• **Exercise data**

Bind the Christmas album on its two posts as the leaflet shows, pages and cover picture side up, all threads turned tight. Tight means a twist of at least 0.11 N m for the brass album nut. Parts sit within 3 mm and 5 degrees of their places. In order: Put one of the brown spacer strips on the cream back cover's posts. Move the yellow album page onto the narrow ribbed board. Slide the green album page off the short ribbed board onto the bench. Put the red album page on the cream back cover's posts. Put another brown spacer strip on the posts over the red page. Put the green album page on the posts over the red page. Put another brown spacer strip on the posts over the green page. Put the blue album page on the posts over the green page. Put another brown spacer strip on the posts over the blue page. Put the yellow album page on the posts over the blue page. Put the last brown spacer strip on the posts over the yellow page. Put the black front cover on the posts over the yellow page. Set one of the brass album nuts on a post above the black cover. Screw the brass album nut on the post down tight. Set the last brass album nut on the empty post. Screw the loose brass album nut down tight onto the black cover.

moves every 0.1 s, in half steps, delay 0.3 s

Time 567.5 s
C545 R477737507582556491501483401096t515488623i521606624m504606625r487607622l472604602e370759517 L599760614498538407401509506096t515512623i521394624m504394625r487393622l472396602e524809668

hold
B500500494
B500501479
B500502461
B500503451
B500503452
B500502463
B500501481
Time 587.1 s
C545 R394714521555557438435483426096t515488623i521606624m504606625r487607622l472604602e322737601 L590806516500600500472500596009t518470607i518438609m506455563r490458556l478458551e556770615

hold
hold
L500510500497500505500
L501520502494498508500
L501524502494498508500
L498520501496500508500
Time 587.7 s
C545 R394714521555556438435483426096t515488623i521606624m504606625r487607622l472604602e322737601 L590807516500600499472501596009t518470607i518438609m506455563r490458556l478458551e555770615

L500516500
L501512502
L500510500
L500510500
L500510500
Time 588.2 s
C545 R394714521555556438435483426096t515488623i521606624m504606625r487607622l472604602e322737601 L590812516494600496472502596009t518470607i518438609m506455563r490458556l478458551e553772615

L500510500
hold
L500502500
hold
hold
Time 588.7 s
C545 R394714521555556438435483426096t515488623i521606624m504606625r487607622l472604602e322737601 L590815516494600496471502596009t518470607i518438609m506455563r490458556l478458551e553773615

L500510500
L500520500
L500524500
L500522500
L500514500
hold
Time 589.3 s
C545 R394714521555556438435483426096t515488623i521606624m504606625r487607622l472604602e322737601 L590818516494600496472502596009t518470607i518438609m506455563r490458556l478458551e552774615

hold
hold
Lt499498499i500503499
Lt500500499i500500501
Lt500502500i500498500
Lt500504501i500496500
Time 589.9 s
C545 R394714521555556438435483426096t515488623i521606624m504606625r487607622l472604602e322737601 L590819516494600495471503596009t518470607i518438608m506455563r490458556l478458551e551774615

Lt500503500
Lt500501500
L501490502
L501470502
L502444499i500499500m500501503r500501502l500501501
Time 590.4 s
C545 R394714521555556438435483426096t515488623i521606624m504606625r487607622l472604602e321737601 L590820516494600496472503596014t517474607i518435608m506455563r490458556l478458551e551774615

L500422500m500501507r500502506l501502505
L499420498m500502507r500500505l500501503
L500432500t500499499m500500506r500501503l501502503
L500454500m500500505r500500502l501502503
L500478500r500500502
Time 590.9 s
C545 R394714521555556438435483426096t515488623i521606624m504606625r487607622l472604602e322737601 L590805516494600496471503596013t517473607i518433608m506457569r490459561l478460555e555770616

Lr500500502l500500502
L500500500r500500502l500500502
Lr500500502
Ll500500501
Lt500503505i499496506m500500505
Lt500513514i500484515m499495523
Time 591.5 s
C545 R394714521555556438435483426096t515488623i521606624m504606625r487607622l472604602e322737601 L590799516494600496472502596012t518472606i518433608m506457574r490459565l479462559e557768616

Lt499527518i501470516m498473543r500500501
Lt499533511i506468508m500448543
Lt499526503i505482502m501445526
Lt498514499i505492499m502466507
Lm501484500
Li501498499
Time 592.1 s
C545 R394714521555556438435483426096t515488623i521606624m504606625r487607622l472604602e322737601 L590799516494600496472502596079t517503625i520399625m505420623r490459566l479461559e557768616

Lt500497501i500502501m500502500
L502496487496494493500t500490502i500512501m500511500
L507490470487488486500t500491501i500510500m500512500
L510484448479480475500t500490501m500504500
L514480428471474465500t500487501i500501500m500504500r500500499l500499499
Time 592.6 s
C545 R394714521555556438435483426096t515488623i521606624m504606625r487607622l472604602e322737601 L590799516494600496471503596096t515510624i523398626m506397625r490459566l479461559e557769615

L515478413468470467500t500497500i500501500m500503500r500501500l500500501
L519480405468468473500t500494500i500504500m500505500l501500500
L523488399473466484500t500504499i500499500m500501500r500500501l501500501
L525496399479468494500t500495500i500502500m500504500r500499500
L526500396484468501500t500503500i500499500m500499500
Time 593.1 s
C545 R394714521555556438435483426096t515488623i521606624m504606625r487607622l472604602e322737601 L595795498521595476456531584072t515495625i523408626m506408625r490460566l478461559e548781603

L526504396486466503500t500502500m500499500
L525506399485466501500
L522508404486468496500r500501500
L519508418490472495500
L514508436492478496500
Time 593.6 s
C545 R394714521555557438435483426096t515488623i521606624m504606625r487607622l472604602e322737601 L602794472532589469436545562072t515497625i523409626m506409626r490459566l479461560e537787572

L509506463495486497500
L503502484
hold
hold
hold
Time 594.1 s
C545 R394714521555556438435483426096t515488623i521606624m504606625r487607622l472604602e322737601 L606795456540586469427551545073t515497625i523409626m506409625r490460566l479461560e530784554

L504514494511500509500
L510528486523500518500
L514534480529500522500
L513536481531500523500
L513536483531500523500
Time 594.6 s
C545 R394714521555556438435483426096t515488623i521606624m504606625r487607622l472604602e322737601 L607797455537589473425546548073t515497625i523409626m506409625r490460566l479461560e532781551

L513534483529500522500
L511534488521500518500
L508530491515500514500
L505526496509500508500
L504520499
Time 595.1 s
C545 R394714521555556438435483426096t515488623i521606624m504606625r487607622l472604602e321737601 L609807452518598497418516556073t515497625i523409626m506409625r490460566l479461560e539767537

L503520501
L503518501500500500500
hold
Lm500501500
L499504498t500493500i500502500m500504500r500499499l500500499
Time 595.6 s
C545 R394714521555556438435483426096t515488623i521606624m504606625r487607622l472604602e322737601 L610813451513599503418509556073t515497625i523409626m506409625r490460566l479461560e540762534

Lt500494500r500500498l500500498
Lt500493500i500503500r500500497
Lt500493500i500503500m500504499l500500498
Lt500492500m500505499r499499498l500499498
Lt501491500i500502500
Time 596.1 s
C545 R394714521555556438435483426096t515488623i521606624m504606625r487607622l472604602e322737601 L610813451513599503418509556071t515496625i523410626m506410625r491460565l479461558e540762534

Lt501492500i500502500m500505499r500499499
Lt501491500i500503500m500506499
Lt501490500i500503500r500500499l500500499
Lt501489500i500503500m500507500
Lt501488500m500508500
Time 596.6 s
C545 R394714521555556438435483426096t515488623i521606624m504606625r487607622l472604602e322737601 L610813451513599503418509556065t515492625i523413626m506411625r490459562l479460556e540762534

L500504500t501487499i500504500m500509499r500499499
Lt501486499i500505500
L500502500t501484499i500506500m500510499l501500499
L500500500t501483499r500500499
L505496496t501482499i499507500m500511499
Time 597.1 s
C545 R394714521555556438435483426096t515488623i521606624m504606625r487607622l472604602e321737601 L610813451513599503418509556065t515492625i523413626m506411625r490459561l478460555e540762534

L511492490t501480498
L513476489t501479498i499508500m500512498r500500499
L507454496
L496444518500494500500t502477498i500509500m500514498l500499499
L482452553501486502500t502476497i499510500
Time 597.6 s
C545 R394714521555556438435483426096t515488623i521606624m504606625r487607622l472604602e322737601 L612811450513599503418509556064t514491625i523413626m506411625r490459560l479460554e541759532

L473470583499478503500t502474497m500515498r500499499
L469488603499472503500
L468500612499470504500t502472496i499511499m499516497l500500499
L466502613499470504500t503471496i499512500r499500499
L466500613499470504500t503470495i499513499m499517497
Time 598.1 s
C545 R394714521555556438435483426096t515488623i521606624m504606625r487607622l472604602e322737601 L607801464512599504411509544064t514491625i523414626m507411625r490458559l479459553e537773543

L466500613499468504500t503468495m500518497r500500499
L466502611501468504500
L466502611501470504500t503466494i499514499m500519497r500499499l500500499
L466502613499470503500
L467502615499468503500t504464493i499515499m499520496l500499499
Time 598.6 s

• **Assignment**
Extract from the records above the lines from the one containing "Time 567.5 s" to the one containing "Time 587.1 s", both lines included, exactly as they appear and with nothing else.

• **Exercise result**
Time 567.5 s
C545 R477737507582556491501483401096t515488623i521606624m504606625r487607622l472604602e370759517 L599760614498538407401509506096t515512623i521394624m504394625r487393622l472396602e524809668

hold
B500500494
B500501479
B500502461
B500503451
B500503452
B500502463
B500501481
Time 587.1 s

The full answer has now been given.